Это Балюлене, соскучившаяся по голосам или гонимая своей тревогой, выползла во двор, который пока не был охвачен мраком, сдвигавшим в кучу строения и заполнявшим просветы между деревьями. Утварь и всякие другие предметы, разбросанные по усадьбе, уже не бросались в глаза, но еще трепетала красная, отколовшаяся от солнца полоска, как раскаленное железо, брошенное остывать над зубчатыми елями могучей неземной силой, будто напоминание о страшных бедствиях, которые то ли поблекнут в высях, то ли, наоборот, упадут к ногам и подожгут землю. Нежная, твердая рука взяла Статкуса за локоть и потянула за собой, словно осенью сорок седьмого, когда он, скаля в улыбке зубы, ввалился в дом ее родителей, тоже стоявший на высоком месте в окружении густого сада. Однако и тот дом был беспомощен перед железным гребнем времени. Потянула, и он успел сообразить, что тосковал не по этой руке, когда спешил туда по пустым, вымершим полям, хотя ей, этой руке, бесконечно доверяет.
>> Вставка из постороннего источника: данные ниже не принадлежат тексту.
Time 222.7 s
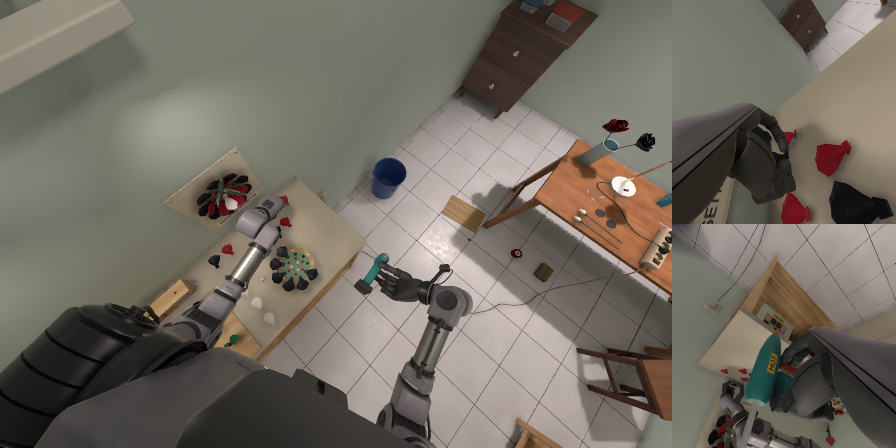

Был немного разочарован, но не огорчен — придет время, и встретит та, пусть потом в доме, при свете безжалостно станет над ним издеваться. По правде, даже доволен был, что пожатие в темноте не роковое. Чему я тогда радостно улыбался? Радовался, что свободен, как ветер, и все, в том числе и исполнение мечтаний, впереди? Что влечу, пощебечу в ритме «Марша энтузиастов» и улечу прочь — птица не сего гнезда? А она, которую обещал когда-нибудь увлечь в пьянящие просторы, та птица, сумеет ли она взлететь и парить? Об этом совершенно не думал. У Статкуса заколотилось сердце, будто и теперь, в этот самый миг, гребет он по жизни, ведомый бессмысленной отвагой.